Hello, welcome!
I haven't thought about this for a little while but let's see:
a few definitions first:
time = a floating point value of seconds
bit depth = the amplitude resolution; quality; usually 8, 16, or 24 but I think the max in DBC is 16.
Channels = mono , or stereo = 1 or 2 channels
Sample Rate = how many small pieces of sound pass through the sound generator in a second . Often stated as frequency this is not the PITCH of a sound but the rate at which the information in the file processed. The higher the rate, the more sound information per second, thus the better quality. CD quality is 44,100 samples per second. DVD sound quality averages about 96,000 samples per second
bytes=((time in seconds) X (bit depth / 8) X (channels) X (sample rate)) + header size
header = the file header. Can differ between sound formats. Once loaded into DBC, I'm not sure how the header is treated unless the sound is converted to a memblock in which case the header is 12 bytes.

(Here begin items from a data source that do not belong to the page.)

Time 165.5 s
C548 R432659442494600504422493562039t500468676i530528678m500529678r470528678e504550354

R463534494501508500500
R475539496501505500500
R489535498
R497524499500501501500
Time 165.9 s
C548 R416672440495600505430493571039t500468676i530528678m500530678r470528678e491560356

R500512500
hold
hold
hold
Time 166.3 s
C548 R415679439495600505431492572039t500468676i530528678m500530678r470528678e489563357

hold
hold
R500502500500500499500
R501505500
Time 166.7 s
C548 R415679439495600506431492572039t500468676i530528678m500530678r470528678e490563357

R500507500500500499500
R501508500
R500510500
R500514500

so if you had a monophonic sound playing at a sample rate of 44.1khz for 2 seconds with a bit quality of 16 the byte position would be
bytes = (2 * (16/8) * 1 * 44100) + (header size)
I'm not sure if once the sound is loaded it is converted to a memblock format internally with a custom header in which case the header size is 12 bytes . But the header size might be 0 depending on how the sound is stored internally. The calculation is based on the file itself (RIFF .wav) . So it's probably a safe bet to leave off the header size in the calculation. You can experiment a little bit to see how close the position is.
Enjoy your day.